Glowing reviews for STXBP1-Related Disorders Research
Recently, the STXBP1 Foundation awarded Carpenter-Swanson a $25,000 seed grant to support her research. The University of Richmond just posted this follow-on media release story on their site on July 26, 2024. You can also read the article below.
Zebrafish amazed Colleen Carpenter-Swanson when she learned about their scientific potential from her pharmacology postdoc mentor at the University of California, San Francisco. At the time, her labwork involved using mice for addiction research.
“He was studying epilepsy in zebrafish, so that was my first exposure to the field,” the biology professor said. “I hadn’t really seen the translational aspect until then.”
She gleaned that the blue-striped tropical fish have many similarities to humans, and their complicated circuitry makes them a surprisingly good model for probing brain disorders. They’re also far more cost-effective than rodents: One female adult zebrafish can produce as many as 200 embryos at a time.
“I was used to working with four mice, if I’m lucky, in an experiment,” Carpenter-Swanson recalled. “All of a sudden you’re telling me I have 100 embryos to test my questions on?”
The big question in her UR lab now centers on how to treat a particularly severe early-onset epilepsy. Around 1% of the U.S. population has epilepsy. A rarer epilepsy type linked to mutations in the gene syntaxin-binding protein 1—STXBP1 for short—affects an estimated one in 30,000 and causes frequent spontaneous seizures.

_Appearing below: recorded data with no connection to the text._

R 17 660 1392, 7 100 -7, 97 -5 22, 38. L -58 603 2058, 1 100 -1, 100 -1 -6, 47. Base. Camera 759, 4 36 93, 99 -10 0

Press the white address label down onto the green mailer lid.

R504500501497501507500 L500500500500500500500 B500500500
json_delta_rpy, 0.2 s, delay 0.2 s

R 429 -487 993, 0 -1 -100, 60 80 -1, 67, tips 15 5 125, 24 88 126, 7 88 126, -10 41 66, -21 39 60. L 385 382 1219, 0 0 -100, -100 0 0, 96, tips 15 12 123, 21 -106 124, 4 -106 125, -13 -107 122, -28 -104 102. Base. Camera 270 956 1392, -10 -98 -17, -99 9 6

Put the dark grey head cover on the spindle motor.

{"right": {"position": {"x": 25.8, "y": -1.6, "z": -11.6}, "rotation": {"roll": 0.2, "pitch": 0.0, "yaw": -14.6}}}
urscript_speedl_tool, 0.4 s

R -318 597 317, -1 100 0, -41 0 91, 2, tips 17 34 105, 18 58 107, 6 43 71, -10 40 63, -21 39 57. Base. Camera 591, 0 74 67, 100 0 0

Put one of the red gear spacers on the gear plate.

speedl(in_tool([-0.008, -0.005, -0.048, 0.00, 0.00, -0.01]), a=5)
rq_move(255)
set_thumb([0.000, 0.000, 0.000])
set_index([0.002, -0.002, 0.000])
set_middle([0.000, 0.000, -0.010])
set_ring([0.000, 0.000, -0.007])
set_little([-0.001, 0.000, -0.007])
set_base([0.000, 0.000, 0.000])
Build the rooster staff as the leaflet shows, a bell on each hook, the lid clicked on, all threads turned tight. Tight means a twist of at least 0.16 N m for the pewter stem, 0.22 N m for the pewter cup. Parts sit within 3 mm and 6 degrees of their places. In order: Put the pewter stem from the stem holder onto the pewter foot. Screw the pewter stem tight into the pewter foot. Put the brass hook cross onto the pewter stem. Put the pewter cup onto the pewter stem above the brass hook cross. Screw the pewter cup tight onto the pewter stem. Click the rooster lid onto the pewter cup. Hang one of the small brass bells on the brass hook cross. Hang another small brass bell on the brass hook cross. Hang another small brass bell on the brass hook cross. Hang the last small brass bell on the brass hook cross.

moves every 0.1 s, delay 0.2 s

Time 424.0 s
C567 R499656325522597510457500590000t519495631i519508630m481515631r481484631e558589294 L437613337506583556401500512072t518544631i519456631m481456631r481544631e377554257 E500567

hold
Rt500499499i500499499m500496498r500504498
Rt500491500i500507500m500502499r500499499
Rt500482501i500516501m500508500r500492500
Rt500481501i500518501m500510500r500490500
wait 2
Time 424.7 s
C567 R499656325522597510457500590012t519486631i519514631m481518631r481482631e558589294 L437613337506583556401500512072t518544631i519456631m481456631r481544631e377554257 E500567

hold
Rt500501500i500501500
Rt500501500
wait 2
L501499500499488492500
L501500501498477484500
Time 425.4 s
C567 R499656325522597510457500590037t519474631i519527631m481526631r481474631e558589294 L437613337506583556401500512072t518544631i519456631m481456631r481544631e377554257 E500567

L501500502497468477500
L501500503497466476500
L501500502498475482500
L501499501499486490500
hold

“We’ve had beautiful experiments done in the past that have found some of the anti-epileptics we use today,” Carpenter-Swanson said. But a third to half the epilepsy patients taking available drugs don’t respond well to them, she added. Some treatments can even produce highly adverse side effects, such as childhood developmental delays. Some medications don’t work at all.

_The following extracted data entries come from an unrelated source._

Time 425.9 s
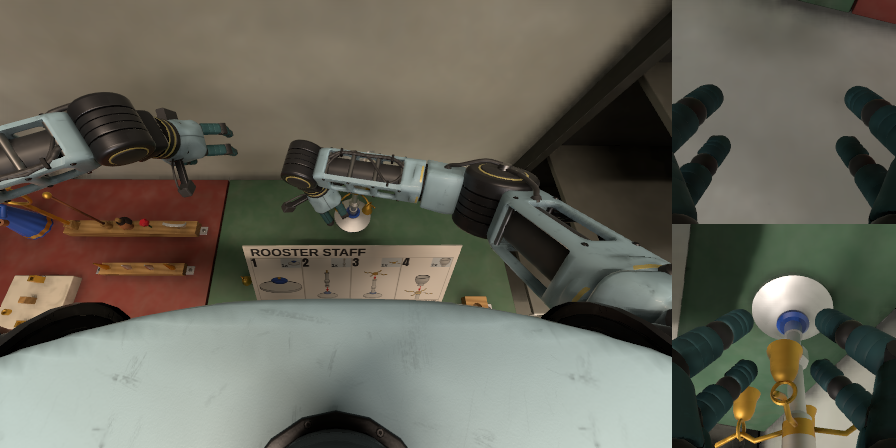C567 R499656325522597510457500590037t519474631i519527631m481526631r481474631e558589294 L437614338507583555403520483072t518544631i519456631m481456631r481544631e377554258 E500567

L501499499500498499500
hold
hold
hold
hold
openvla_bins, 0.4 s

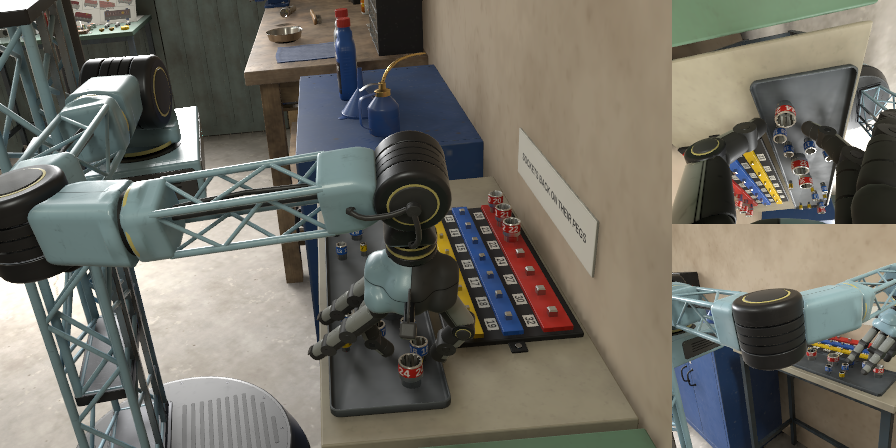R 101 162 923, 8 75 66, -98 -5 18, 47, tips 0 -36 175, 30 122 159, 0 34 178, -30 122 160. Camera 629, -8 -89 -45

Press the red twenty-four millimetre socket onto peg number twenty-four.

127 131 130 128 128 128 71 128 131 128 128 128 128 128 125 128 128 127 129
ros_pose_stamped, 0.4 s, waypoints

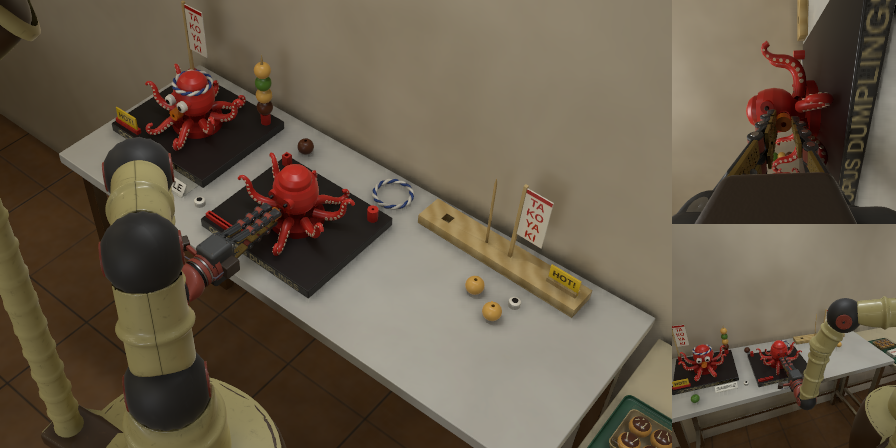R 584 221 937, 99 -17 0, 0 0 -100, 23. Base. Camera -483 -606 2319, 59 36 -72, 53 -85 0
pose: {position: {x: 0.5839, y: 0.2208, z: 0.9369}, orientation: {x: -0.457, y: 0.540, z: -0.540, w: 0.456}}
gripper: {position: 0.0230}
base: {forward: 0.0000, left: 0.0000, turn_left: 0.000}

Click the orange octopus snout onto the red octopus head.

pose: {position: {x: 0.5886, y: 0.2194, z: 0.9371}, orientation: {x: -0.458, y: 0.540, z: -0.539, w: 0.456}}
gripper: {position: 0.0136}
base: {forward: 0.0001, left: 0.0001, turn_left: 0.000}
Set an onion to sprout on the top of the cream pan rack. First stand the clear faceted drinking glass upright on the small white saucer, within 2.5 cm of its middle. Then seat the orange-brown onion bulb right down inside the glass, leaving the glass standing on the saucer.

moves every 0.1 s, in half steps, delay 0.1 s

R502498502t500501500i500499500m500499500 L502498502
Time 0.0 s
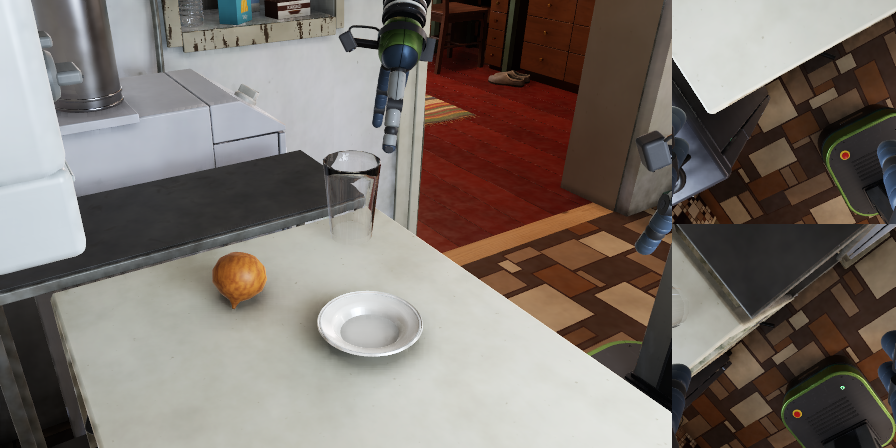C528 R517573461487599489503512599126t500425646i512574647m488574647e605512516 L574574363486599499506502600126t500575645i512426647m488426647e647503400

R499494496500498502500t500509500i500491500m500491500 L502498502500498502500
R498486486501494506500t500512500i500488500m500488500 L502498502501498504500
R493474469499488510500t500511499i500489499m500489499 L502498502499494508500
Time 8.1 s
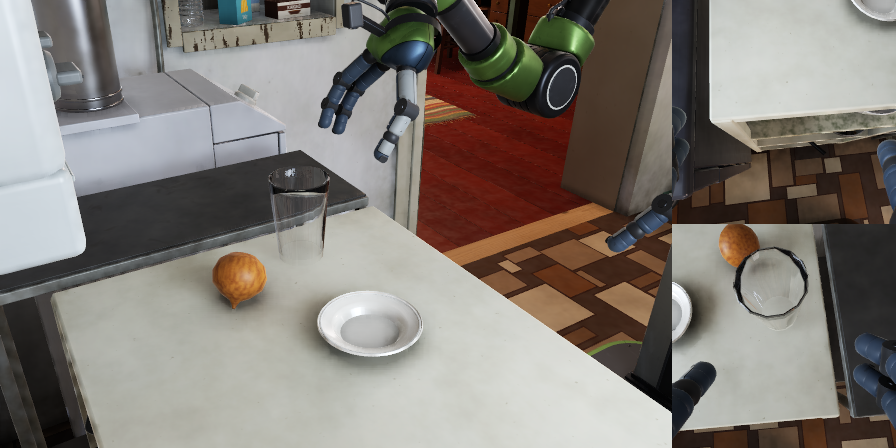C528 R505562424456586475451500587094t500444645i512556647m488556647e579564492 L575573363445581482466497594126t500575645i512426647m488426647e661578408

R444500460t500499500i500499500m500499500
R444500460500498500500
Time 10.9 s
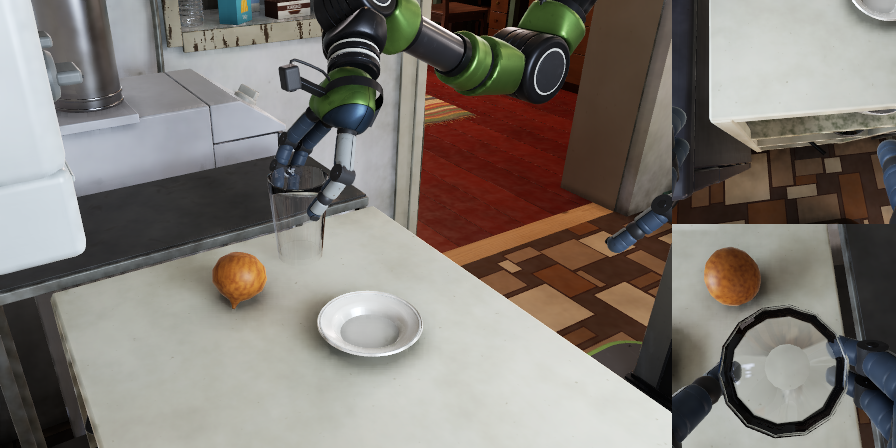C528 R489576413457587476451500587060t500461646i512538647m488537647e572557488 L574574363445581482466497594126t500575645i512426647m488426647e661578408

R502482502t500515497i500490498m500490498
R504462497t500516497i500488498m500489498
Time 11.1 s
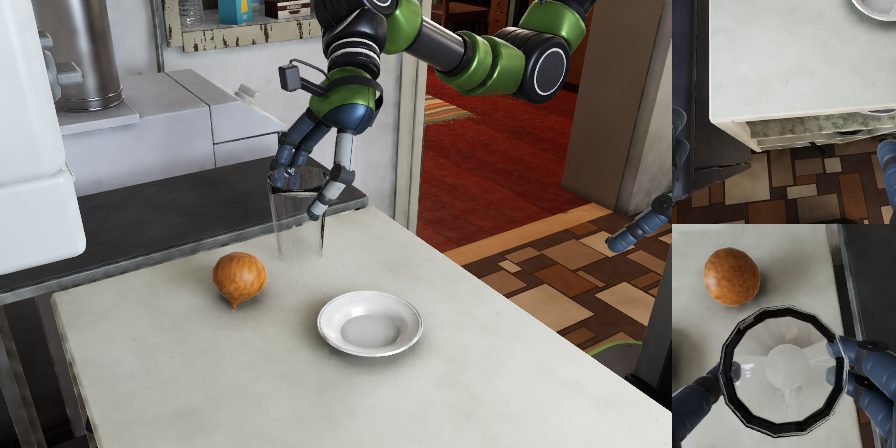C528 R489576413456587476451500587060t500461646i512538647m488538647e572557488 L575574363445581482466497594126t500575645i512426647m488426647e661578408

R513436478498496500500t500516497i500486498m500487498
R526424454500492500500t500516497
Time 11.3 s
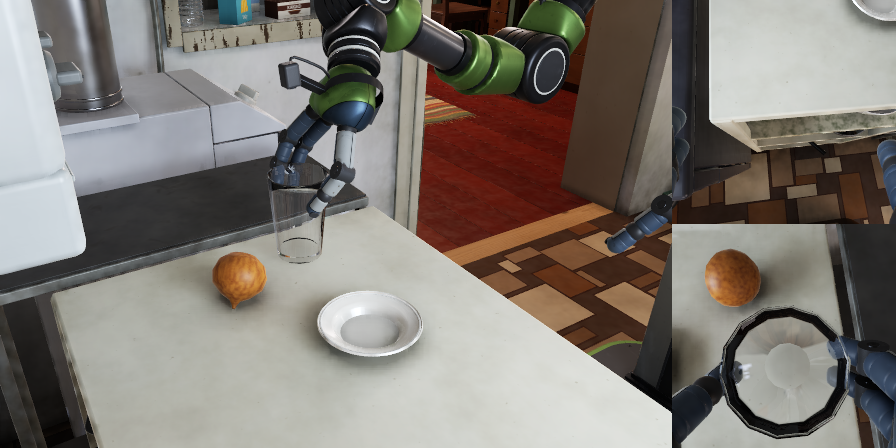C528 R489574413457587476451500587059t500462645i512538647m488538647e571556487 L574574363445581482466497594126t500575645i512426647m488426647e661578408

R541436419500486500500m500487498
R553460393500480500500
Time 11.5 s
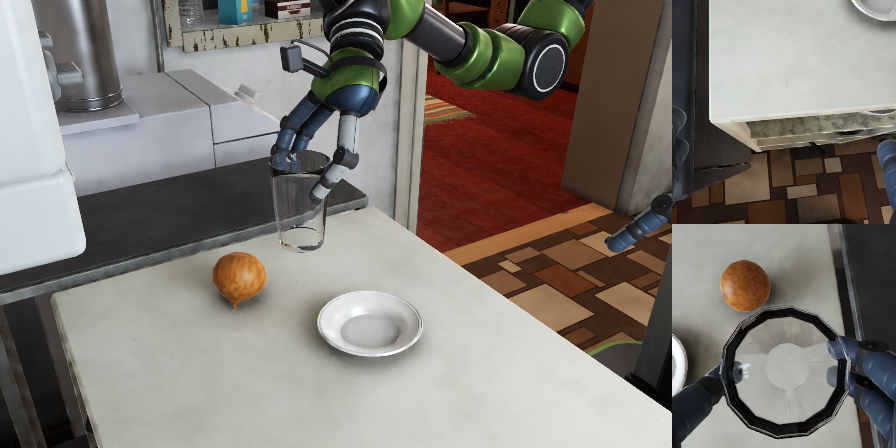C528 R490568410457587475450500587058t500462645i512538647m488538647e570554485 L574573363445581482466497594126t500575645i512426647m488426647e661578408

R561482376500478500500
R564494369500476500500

She said that her research goal is to learn how to treat the disorder and not cause harm.
During an epileptic seizure, the brain lights up with abnormal electrical activity. That’s where the zebrafish come in. Carpenter-Swanson and her students use the fish to screen FDA-approved drugs for potentially treating STXBP1.
“We already know the safety profile of these drugs,” she explained. “The hope is that we find this new indication.”

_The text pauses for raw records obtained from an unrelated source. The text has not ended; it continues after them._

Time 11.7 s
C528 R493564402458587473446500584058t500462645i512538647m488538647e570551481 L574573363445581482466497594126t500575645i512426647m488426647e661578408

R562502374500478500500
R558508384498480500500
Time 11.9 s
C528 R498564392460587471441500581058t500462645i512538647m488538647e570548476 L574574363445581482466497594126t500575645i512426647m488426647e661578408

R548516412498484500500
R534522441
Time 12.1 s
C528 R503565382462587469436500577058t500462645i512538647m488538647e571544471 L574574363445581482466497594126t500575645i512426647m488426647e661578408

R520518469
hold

UR students learn how to perform the experiments, optimize them, and develop new ones. If they can identify compounds that block seizures in the zebrafish model, the existing drug could be repurposed for STXBP1 patients. Recently, the STXBP1 Foundation awarded Carpenter-Swanson a $25,000 seed grant to support this novel research.
These efforts further prove that the zebrafish model has broader scientific applications than previously imagined. “The more successful experiments we produce, the more we show that zebrafish belong in the `benchtop to bedside' model," she said.